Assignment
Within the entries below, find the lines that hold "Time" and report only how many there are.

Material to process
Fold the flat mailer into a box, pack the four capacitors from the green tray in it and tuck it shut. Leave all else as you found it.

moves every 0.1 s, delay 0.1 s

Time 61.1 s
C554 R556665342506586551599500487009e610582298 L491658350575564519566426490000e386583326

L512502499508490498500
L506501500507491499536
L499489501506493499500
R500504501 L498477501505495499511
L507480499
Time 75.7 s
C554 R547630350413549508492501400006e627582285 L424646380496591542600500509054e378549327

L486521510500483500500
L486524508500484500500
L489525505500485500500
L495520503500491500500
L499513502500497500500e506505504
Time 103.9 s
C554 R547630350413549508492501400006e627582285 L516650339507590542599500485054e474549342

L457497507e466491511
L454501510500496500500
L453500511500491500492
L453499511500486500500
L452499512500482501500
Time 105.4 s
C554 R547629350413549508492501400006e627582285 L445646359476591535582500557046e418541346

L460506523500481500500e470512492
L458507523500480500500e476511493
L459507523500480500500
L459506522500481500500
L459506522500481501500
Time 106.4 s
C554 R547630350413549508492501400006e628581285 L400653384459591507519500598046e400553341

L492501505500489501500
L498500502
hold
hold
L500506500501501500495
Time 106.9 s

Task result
6